更に興味深かったのが、展示会場でのブースの配置状況。今回は任天堂、マイクロソフトゲームスタジオ、ソニー・コンピューターエンタテインメント、エレクトロニックアートなど大御所のブースが立ち並んでいるフロアに1Cや、GSCゲームワールドといったロシア東欧系ブースや、インディーズ系ブースなどが、従来と比較するとあたかも同程度のスペースで(さすがにこれらのブースは、後方に配置されていたが)立ち並んでいるという印象すら受けたのだ。

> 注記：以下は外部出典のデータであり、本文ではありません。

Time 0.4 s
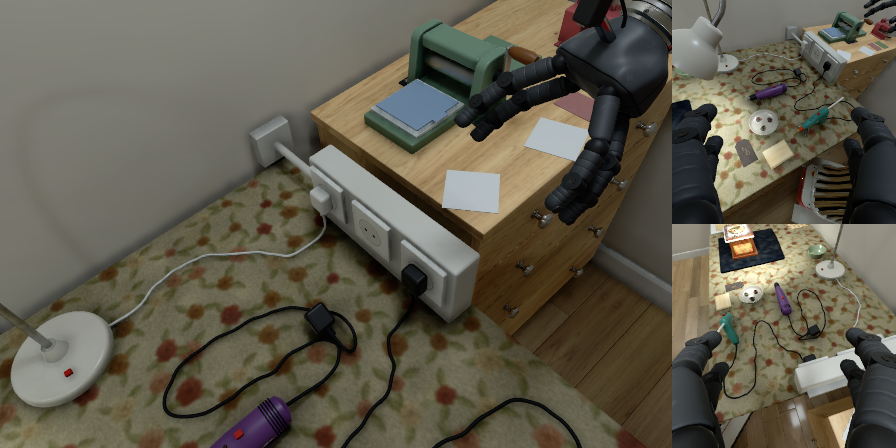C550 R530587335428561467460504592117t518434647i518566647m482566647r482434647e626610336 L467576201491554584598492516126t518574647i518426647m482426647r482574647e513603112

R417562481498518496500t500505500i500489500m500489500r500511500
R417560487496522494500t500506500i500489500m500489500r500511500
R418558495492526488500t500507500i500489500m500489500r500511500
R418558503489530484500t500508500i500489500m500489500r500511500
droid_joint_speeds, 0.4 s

以前であれば、Kentia Hallを占拠してコアゲーマーを沸かせていたような掘り出しモノ系コンテンツが、超メジャー系コンテンツと肩を並べてお目にかかることができたのは、一人のKentia Hallファンとしてある意味非常に感慨深い。ここでは、このような中で筆者が巡り合った注目のタイトルを紹介したい。

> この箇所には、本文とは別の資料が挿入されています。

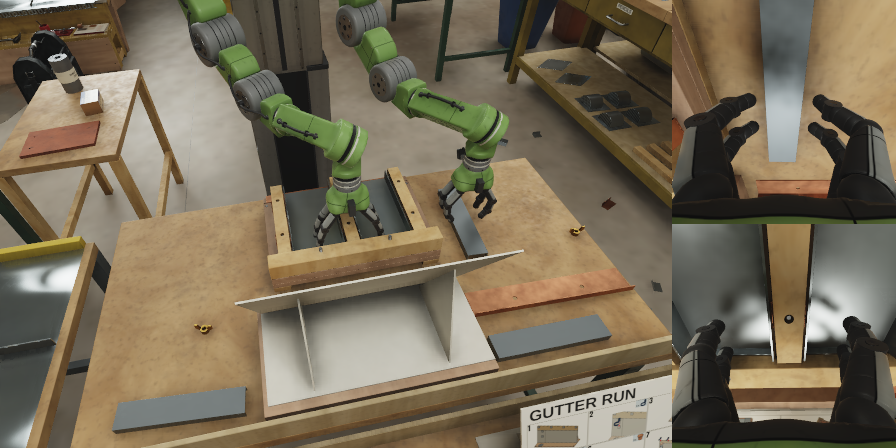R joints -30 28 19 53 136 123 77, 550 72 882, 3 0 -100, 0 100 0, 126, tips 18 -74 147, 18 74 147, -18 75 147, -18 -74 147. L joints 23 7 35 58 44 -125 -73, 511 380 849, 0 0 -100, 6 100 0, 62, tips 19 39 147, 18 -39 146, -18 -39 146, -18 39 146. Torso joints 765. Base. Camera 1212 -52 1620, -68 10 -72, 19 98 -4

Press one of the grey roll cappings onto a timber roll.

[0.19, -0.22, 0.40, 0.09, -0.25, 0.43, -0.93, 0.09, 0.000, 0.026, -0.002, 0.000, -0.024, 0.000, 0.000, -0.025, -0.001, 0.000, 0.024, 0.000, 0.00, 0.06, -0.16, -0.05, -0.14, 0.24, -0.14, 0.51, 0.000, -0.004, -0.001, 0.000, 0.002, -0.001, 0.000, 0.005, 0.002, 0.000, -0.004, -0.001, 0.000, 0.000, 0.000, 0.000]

■D3パブリッシャーUSの必殺技:『Dark Sector』
今回最も筆者を驚かしたのが『Dark Sector』。パブリッシャーは『シンプル』シリーズでおなじみのD3パブリッシャーの米国法人だ。今回、会場で展示されたデモを見る限り、『Dark Sector』は『バイオハザード4』や『Gears of War』の流れを汲む、シューティングとサバイバルホラー的要素を組み込んだ、ストーリ性を重視した作品という印象を受けた。開発元は、『Epic Pinball』を皮切りにEpicとの共同開発を続け、『Unreal』シリーズにおいても立ち上げ当初から同シリーズの開発に欠かせない存在だったDigital Extremes。05年にはオリジナルブランドによるFPS『Pariah』を開発したが、今回もその流れの中でのオリジナルタイトルというわけだ。本作品は、東欧圏の一地域、Lasriaを舞台に、謎の感染症を巡って潜入した工作員Hayden Tennoと、バイオミュータント、さらにはバイオミュータントの殲滅を狙う軍事組織との三つ巴の戦いを描いたサード・パーソン・シューティング(以下、TPS)だ。
Hayden Tennoの片腕は奇妙に変形しているが、これは、謎の病原菌に感染しているためだ。このため、軍事組織からはHaydenは既にミュータントとして扱われている。また完全に変形しているミュータントからは人間の形態をしているHayden Tennoは人間として認識されているため、両者からの執拗な攻撃を受けることになる。ただしこの変形した片腕からブーメランのような武器を放つことができる。これが『Dark Sector』のゲーム性を独特なものにしている。今回はこの特色のある攻撃方法について、担当者がデモで示してくれた。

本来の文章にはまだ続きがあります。